Норма медленно повернула голову так, что теперь она в упор смотрела на сына. «Тимми, а ты что думаешь?» В ее голосе слышалось беспокойство. Она спрашивала Тима, сможет ли он принять ее отказ от лекарств, означавший, что она не хочет продлевать свое время на этой земле.
«Мам, это твое решение. Если ты спрашиваешь, что я думаю о твоем решении, то я считаю его хорошим. Мы сделаем так, как лучше тебе. Я люблю тебя, мам».
«Хорошо, тогда никакого лазикса», – заявила Норма.

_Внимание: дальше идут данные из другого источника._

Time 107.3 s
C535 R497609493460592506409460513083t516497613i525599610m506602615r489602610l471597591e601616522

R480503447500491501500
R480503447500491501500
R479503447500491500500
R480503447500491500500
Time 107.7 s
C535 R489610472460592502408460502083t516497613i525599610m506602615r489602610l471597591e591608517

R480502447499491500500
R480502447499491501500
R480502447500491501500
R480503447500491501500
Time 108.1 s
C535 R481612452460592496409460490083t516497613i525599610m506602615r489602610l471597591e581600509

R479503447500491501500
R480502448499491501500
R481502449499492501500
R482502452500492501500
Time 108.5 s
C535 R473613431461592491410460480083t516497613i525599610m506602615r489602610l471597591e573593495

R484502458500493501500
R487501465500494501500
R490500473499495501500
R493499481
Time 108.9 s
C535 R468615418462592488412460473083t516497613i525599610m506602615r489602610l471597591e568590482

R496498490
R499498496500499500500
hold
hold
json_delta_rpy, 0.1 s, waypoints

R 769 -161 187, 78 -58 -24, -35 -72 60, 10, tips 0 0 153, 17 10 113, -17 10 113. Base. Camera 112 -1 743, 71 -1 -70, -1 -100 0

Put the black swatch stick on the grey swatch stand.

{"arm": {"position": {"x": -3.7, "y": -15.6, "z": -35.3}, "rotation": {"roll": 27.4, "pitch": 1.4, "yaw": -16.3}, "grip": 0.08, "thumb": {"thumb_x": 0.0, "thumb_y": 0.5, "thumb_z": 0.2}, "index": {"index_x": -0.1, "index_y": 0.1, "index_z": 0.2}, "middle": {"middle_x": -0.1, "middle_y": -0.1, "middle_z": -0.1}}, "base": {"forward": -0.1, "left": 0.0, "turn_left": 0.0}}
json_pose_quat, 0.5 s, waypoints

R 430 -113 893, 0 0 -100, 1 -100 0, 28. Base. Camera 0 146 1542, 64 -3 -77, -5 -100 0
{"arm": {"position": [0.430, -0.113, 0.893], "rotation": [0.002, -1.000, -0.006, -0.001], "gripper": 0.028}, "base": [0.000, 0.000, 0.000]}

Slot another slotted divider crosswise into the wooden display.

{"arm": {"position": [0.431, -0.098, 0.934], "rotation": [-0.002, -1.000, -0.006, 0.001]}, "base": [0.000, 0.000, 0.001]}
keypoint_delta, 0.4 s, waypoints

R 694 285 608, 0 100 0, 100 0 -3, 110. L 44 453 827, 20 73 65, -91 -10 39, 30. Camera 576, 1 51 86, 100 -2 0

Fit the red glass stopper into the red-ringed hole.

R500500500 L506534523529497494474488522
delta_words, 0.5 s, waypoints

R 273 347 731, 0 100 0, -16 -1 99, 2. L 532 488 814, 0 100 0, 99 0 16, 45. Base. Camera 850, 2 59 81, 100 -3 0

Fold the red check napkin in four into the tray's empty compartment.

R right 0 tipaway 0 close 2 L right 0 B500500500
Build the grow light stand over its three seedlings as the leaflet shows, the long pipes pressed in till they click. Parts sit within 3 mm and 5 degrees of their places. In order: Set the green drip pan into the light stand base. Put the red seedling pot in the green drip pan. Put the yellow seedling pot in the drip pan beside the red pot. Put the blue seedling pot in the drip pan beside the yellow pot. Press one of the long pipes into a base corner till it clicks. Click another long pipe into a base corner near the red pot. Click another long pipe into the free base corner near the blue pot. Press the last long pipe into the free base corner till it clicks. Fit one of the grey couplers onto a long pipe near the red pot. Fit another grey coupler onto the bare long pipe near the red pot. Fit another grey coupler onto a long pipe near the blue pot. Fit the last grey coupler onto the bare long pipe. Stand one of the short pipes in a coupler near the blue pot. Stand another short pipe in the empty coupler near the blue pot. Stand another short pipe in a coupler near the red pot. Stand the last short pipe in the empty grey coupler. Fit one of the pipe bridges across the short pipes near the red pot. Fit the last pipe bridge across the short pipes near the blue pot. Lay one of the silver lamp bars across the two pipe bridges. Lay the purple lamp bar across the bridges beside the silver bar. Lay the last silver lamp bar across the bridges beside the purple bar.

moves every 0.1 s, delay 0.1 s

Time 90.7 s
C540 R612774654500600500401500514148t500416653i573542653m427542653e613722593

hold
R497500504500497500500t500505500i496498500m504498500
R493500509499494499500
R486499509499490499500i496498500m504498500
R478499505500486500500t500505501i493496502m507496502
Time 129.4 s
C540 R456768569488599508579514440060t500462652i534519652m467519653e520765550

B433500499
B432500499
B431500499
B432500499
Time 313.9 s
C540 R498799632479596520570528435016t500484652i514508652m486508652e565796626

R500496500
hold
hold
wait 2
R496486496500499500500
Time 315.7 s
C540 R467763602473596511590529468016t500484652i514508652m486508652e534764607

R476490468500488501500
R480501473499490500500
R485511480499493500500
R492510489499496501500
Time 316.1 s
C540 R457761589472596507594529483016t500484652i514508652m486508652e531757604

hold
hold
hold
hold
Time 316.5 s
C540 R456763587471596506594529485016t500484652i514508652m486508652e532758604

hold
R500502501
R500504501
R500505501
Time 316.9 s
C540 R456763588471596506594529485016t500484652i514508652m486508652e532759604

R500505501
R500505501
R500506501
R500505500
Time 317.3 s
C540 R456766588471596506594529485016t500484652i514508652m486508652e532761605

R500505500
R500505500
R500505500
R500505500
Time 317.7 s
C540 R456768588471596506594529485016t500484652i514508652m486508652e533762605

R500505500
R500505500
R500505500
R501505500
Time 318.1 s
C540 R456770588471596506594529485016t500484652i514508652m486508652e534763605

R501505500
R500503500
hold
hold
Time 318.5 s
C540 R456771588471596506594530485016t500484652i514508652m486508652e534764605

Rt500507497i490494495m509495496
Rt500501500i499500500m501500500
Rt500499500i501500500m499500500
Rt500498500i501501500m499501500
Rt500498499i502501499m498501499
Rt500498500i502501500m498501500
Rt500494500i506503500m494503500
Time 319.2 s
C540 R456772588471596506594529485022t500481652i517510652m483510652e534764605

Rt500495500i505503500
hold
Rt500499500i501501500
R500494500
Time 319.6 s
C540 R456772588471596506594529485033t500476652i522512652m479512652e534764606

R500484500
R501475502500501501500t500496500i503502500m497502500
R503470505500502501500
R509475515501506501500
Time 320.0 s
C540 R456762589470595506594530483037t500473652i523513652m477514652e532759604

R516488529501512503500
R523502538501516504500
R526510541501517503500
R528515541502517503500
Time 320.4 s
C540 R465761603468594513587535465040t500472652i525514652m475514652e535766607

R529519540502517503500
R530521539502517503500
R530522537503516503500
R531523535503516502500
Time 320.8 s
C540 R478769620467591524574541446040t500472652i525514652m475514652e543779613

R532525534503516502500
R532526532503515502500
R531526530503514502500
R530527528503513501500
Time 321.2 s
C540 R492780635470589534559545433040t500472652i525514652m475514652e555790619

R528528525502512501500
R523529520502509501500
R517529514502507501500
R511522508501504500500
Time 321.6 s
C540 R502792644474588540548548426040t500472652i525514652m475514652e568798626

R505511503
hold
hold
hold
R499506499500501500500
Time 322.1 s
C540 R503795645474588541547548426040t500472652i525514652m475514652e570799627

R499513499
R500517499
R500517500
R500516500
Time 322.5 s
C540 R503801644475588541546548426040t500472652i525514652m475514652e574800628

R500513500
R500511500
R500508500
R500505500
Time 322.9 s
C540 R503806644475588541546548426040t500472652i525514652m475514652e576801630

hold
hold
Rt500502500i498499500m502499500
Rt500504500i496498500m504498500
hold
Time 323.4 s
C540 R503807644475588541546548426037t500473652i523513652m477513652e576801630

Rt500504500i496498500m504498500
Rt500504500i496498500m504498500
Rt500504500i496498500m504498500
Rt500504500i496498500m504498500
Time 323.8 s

Пару часов мы позагорали на солнышке, но затем облака затянули небо, и Норма вернулась в фургон. Мы шутили и болтали, пока я помогала Норме сесть в инвалидную коляску и искала для нее что-нибудь сладенькое. Жадно облизывая свой апельсиновый фруктовый лед, она внезапно остановилась и подняла глаза к небесам. «Господи, – сказала она, – надеюсь, когда-нибудь Ты примешь всех нас, и даже самых чокнутых». Она засмеялась, и смех ее озарил тусклые комнаты фургона в этот теперь уже дождливый день. В ее глазах блестел огонек, когда они встретились с нашими «чокнутыми» взглядами.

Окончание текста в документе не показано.